Small crowds speak to Perry's struggling, dying campaign

GREER, S.C. — Rick Perry walked into a pizza shop with eight news cameras trained on him, a dozen more reporters and a handful of Texas troopers and campaign staff.

At most, a dozen ordinary people waited for him Wednesday at Wild Ace Pizza.

This isn't what a top-tier presidential candidate's events should look like just four days before Saturday's South Carolina primary.

But Perry is no longer a top-tier candidate. And the crowds — or the lack of them — are just another indicator that Perry is about to lose his third race in a row after Republican front-runner Mitt Romney won in Iowa and New Hampshire.

The tough-talkin' Texas governor, who used to brag that he'd never lost an election, is expected to leave the race before the Florida primary on Jan. 31, assuming he places fourth in South Carolina as polls show. A CNN poll released Wednesday showed him pulling only 6 percent of the vote.

"I don't know what really happened to him," says Larry Stinson, a 58-year-old disabled veteran who was part of the pizza parlor skeleton crew that met Perry in downtown Greer. "I hope he can turn it around. But I'm not sure about that."

Stinson shared with Perry a story about how Romney was "arrogant" to him last week during a stop at a Greer motorcycle shop. Stinson said he wanted to ask the former Massachusetts governor if he'd give up his presidential salary if elected.

"You're worth almost $250 million ... " Stinson said he started to ask Romney before the Republican front-runner cut him off: "Yes, I am."

Romney walked away and Stinson said he couldn't finish his question because he was blocked by a crush of supporters.

Stinson didn't have that problem Wednesday. He chatted up Perry in the restaurant and later on Trade Street, a postcard perfect stretch of mom-and-pop shops nestled among redbrick buildings.

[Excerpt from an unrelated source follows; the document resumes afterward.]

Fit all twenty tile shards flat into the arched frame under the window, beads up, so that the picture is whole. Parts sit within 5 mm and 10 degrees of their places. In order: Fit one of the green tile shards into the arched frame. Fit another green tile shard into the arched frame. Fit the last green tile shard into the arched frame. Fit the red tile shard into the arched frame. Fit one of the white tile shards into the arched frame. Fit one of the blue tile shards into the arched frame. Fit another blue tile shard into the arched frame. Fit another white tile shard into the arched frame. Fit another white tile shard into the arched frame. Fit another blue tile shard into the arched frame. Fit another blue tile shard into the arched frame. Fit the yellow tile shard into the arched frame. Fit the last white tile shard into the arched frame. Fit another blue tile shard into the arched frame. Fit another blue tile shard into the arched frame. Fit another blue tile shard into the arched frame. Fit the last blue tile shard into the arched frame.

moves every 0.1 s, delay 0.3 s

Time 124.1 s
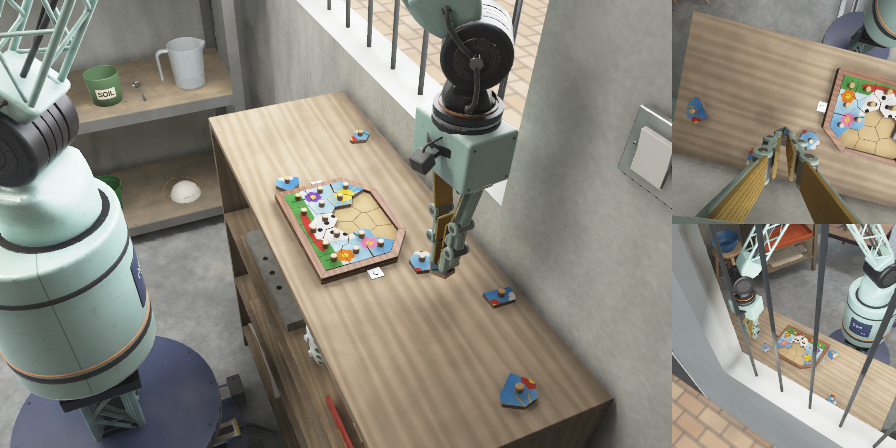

Perry's anemic crowds sharply contrast with the buzz he generated last summer when he entered the race. At debates in Tampa and Orlando, he was mobbed. Perry expected the Republican Party of Florida's September straw poll would slingshot him into permanent front-runner status.

But Perry lost the straw poll to Herman Cain, then went on to stumble through debates. Perry has excelled during the past two debates in South Carolina, though Newt Gingrich stole each show.

Regardless, the vacancy of Trade Street during Perry's visit underscored how far he's fallen. His campaign bused in about 20 students — from Mercer University, a Georgia school; they can't vote in the South Carolina election. Still, they filled seats at Southern Thymes restaurant, where Perry spoke to about 80 people.

Perry bashed President Barack Obama for nixing on Wednesday the Keystone pipeline deal with Canada, saluted veterans and made a veiled reference to Romney, considered a moderate by many of his fellow Republicans.

"We don't need a lighter version of Obama," Perry said. "We need a powerful contrast between what Obama's done on this economy and what I've been able to do in Texas."

Perry was less political and more personal when he met voters on Trade Street.

When he wandered into the Acme General Store, he was met by three staffers and two shoppers. He killed time, talking in detail about his small-town upbringing with owner Denise Vandenberghe, 41.

Perry won her vote.

"He's real, he's genuine," she said. "He comes from a small town just like me."

If Vandenberghe were a betting woman, would she wager on who Saturday's winner would be?

"I'm not a betting woman," she laughed.

Three workers met him at Trims on Trade, a hair salon. Four employees of Sith & James Men's Clothing Store chatted with him later.

"Not every day on the campaign trail is joyous," Perry said.

"When you die, your wish won't be: I wish I made another dollar," he said. "Your wish will be: I wish I had one more day."

Spoken like a candidate whose days are numbered.